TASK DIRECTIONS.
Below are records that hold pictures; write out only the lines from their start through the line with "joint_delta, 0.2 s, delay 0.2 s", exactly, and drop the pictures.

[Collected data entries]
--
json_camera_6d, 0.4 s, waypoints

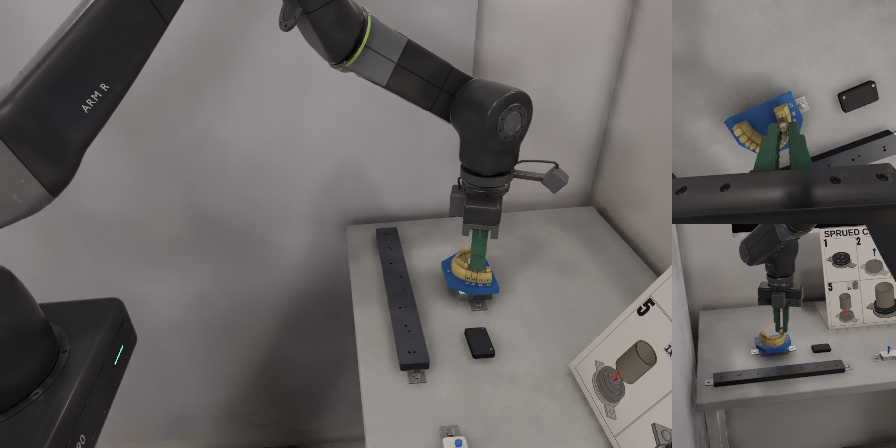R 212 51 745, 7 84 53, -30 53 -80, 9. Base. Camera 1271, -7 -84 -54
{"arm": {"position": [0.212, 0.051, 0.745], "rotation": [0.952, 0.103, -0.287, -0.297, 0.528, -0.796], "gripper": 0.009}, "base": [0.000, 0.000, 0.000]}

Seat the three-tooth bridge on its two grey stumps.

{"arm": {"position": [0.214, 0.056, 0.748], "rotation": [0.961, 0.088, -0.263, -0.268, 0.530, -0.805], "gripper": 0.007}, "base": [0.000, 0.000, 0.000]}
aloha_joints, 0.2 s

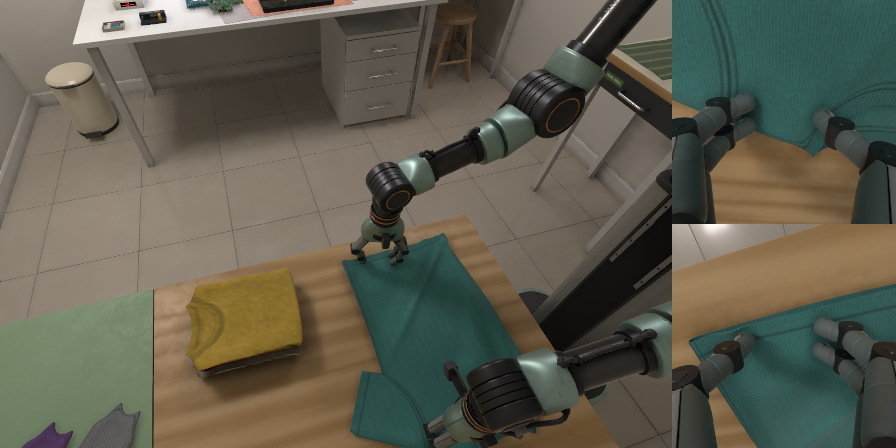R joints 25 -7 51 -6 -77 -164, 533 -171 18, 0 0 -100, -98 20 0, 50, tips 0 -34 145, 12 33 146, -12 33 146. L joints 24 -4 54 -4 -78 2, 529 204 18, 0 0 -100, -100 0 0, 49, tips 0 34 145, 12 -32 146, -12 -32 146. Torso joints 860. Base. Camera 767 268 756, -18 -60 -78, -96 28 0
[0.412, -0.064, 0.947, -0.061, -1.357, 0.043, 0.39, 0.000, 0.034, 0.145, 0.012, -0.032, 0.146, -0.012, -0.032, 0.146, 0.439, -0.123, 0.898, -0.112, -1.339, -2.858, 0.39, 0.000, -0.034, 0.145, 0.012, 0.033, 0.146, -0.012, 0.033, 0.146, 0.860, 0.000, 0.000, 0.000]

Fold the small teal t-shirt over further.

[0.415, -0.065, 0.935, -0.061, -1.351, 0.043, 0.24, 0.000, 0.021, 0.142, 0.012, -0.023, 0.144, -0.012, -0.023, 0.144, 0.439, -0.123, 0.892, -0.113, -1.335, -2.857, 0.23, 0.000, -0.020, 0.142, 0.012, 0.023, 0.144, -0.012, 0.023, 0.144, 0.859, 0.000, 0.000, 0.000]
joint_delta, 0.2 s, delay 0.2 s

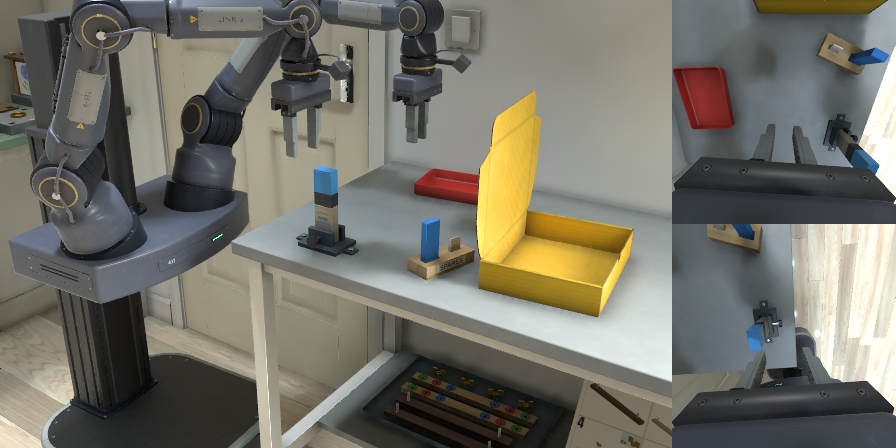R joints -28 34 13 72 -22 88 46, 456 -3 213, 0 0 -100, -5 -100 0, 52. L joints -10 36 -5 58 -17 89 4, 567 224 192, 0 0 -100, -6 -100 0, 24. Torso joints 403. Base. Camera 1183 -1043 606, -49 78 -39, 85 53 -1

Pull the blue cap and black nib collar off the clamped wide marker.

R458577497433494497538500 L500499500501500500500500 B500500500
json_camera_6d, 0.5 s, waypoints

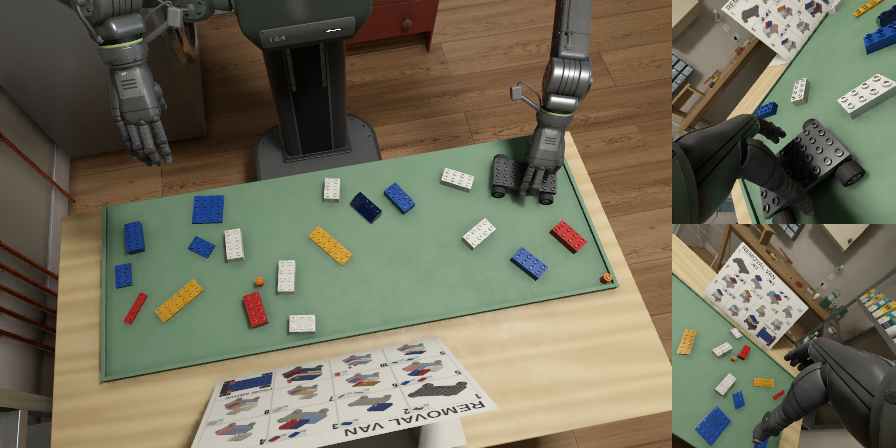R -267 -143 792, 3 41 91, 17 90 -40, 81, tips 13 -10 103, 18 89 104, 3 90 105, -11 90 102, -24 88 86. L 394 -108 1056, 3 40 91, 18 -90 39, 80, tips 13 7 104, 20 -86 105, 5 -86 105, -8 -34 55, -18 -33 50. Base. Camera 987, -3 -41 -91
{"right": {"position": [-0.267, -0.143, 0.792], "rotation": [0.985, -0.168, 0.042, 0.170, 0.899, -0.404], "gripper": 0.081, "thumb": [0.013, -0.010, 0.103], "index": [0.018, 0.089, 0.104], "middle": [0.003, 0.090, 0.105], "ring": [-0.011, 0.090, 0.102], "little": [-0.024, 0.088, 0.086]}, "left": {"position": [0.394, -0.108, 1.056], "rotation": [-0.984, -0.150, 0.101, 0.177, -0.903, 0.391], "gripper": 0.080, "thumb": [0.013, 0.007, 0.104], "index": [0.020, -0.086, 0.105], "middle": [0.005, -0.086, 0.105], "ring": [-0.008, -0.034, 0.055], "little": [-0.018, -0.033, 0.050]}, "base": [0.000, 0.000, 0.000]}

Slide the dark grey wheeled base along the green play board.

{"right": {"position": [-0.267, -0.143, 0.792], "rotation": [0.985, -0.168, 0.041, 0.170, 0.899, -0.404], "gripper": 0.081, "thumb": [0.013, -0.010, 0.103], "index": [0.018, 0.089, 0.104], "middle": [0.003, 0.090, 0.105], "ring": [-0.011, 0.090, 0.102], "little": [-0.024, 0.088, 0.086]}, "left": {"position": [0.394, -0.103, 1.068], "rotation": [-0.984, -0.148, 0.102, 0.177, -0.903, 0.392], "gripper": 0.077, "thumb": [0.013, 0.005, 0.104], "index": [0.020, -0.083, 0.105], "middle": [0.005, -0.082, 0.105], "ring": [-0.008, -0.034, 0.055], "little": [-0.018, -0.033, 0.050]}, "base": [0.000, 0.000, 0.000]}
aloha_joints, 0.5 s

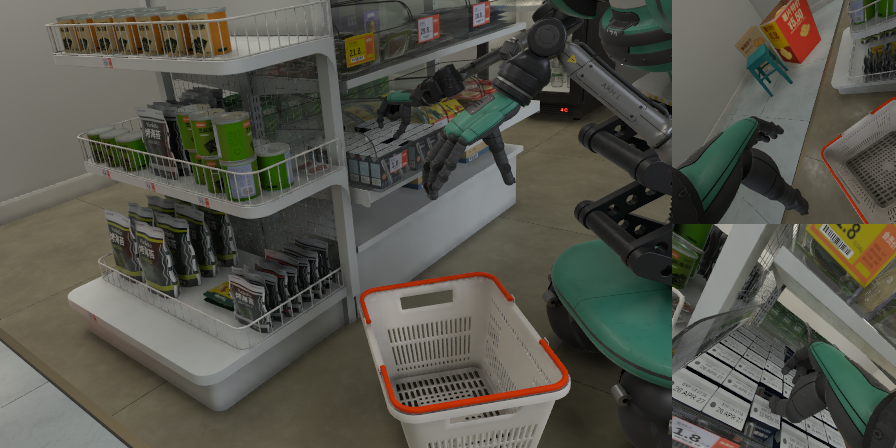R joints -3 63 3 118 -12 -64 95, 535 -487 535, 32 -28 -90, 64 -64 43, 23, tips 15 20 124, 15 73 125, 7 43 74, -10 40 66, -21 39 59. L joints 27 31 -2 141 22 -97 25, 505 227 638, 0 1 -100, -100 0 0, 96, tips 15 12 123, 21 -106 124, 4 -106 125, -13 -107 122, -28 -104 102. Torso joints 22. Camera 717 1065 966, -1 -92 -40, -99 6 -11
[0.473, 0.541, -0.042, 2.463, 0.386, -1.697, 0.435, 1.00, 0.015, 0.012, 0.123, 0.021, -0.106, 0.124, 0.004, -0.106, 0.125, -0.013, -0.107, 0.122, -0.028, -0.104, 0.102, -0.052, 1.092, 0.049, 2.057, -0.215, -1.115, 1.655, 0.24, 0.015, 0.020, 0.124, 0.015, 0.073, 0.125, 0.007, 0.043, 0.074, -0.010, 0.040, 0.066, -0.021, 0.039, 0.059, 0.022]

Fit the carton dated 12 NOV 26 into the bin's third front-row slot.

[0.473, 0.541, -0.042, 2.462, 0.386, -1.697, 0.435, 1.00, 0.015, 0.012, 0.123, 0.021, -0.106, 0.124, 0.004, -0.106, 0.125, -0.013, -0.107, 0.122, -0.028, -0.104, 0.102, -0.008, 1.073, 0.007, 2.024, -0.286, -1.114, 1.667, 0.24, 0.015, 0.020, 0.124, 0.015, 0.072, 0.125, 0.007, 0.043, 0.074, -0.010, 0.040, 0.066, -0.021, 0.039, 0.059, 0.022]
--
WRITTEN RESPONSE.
json_camera_6d, 0.4 s, waypoints

R 212 51 745, 7 84 53, -30 53 -80, 9. Base. Camera 1271, -7 -84 -54
{"arm": {"position": [0.212, 0.051, 0.745], "rotation": [0.952, 0.103, -0.287, -0.297, 0.528, -0.796], "gripper": 0.009}, "base": [0.000, 0.000, 0.000]}

Seat the three-tooth bridge on its two grey stumps.

{"arm": {"position": [0.214, 0.056, 0.748], "rotation": [0.961, 0.088, -0.263, -0.268, 0.530, -0.805], "gripper": 0.007}, "base": [0.000, 0.000, 0.000]}
aloha_joints, 0.2 s

R joints 25 -7 51 -6 -77 -164, 533 -171 18, 0 0 -100, -98 20 0, 50, tips 0 -34 145, 12 33 146, -12 33 146. L joints 24 -4 54 -4 -78 2, 529 204 18, 0 0 -100, -100 0 0, 49, tips 0 34 145, 12 -32 146, -12 -32 146. Torso joints 860. Base. Camera 767 268 756, -18 -60 -78, -96 28 0
[0.412, -0.064, 0.947, -0.061, -1.357, 0.043, 0.39, 0.000, 0.034, 0.145, 0.012, -0.032, 0.146, -0.012, -0.032, 0.146, 0.439, -0.123, 0.898, -0.112, -1.339, -2.858, 0.39, 0.000, -0.034, 0.145, 0.012, 0.033, 0.146, -0.012, 0.033, 0.146, 0.860, 0.000, 0.000, 0.000]

Fold the small teal t-shirt over further.

[0.415, -0.065, 0.935, -0.061, -1.351, 0.043, 0.24, 0.000, 0.021, 0.142, 0.012, -0.023, 0.144, -0.012, -0.023, 0.144, 0.439, -0.123, 0.892, -0.113, -1.335, -2.857, 0.23, 0.000, -0.020, 0.142, 0.012, 0.023, 0.144, -0.012, 0.023, 0.144, 0.859, 0.000, 0.000, 0.000]
joint_delta, 0.2 s, delay 0.2 s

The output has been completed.